Fight Of yellow dogs and other wonders ....
C is not easy to hold back the tears, despite the best intentions to be strong, places, and believe it, believe it until the end, because in the end we have not yet arrived .
My dog is sick.
My dog and yellow. Judith. This circumstance has befallen our quiet life with the violence of a storm in a flowery meadow, as a bowling ball against an array of unsuspecting pins. A bowling ball thrown with great skill ....
I pulled out all the paraphernalia of the case: faith, hope, love, positivity, and, as a weapon of Commons, the firm knowledge that if things had just gone wrong, my mother was always ready to welcome Judith the other side, in that world out of the world where dogs can eat all the yellow-cream they want without fear of fill and where there is no lipomas filariasis, Lesmana, cancer of the liver and spleen for the mothers to dogs-yellow.
Who knows why this weapon of Commons, now that I looms closer the possibility to use it, not I seem so effective. Today
worked Judith.
The operation went well, but what they have seen the doctors is not comforting. Nothing of course, be certain you have to wait for the results of histology, but yesterday I could say that if bearmi illusion of a 50/50, now I feel a po'ridimensionata.

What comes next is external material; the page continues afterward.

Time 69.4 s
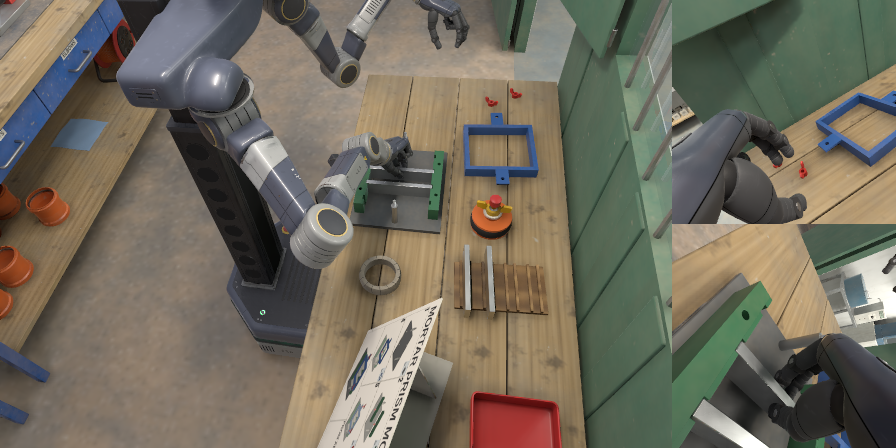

nothing certain, I repeat.
it would have been even if I had been told that apparently it was all right, and that the spleen removed, the rest appears to be very oaspetto. It would have been even so, and, indeed, with a similar prediction, a negative result would later be even worse. So I hate
awhile feel so bad for not being able to leave room for hope after this call. Only yesterday I said that I had plenty of time for crying, rolling on the ground and give my head against the wall. Now a couple of the newspapers would soon get even, but only for the anger I feel toward myself for having already thrown in the towel. My dog is waking from anesthesia, is still with me, and I have no right to play 'whining' until a damn vet I do not look nelel eyeballs and I say: STOP , fine games, it will go. Let her go .
They did it with my mom, and I have not given up, even though I knew it would not last long, even if I knew that sooner or later sarebeb over, but it is not over as and when they told them. With
Shadowsong there was no room for doubt, neither time nor space to develop a single strategy: we lost overnight, not even 24 hours, no hope.
This is not the case.
is not the case with the yellow-dog, and I have no right to do so, dickhead that are nothing! ...
There are other roads.
There are other hopes.
And I try all, before throwing in the towel. I owe it to Giudy, and I owe it to myself.